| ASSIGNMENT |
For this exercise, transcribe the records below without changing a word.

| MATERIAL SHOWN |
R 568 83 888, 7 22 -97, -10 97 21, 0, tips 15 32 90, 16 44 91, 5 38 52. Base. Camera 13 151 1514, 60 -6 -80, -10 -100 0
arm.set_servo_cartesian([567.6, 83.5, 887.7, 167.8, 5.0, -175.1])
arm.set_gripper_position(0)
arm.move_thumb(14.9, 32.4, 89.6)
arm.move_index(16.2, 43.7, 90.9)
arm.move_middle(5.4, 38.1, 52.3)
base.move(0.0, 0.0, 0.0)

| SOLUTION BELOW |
R 568 83 888, 7 22 -97, -10 97 21, 0, tips 15 32 90, 16 44 91, 5 38 52. Base. Camera 13 151 1514, 60 -6 -80, -10 -100 0
arm.set_servo_cartesian([567.6, 83.5, 887.7, 167.8, 5.0, -175.1])
arm.set_gripper_position(0)
arm.move_thumb(14.9, 32.4, 89.6)
arm.move_index(16.2, 43.7, 90.9)
arm.move_middle(5.4, 38.1, 52.3)
base.move(0.0, 0.0, 0.0)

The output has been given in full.